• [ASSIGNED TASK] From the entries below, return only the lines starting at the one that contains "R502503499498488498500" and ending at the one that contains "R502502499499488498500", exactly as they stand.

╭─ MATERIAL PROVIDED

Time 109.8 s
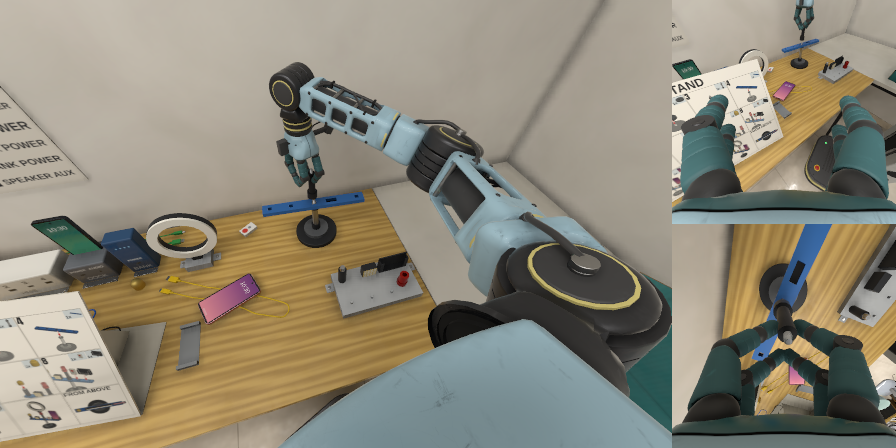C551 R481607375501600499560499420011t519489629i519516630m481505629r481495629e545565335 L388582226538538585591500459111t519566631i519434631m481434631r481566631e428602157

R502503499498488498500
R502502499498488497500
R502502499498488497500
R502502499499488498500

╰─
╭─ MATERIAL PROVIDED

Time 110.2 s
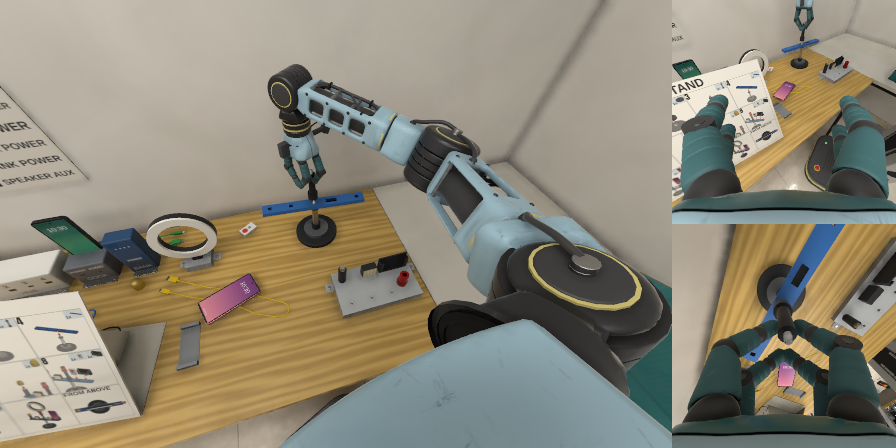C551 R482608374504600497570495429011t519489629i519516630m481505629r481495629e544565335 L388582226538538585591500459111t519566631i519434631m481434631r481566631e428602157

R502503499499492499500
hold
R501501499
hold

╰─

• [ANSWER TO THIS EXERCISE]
R502503499498488498500
R502502499498488497500
R502502499498488497500
R502502499499488498500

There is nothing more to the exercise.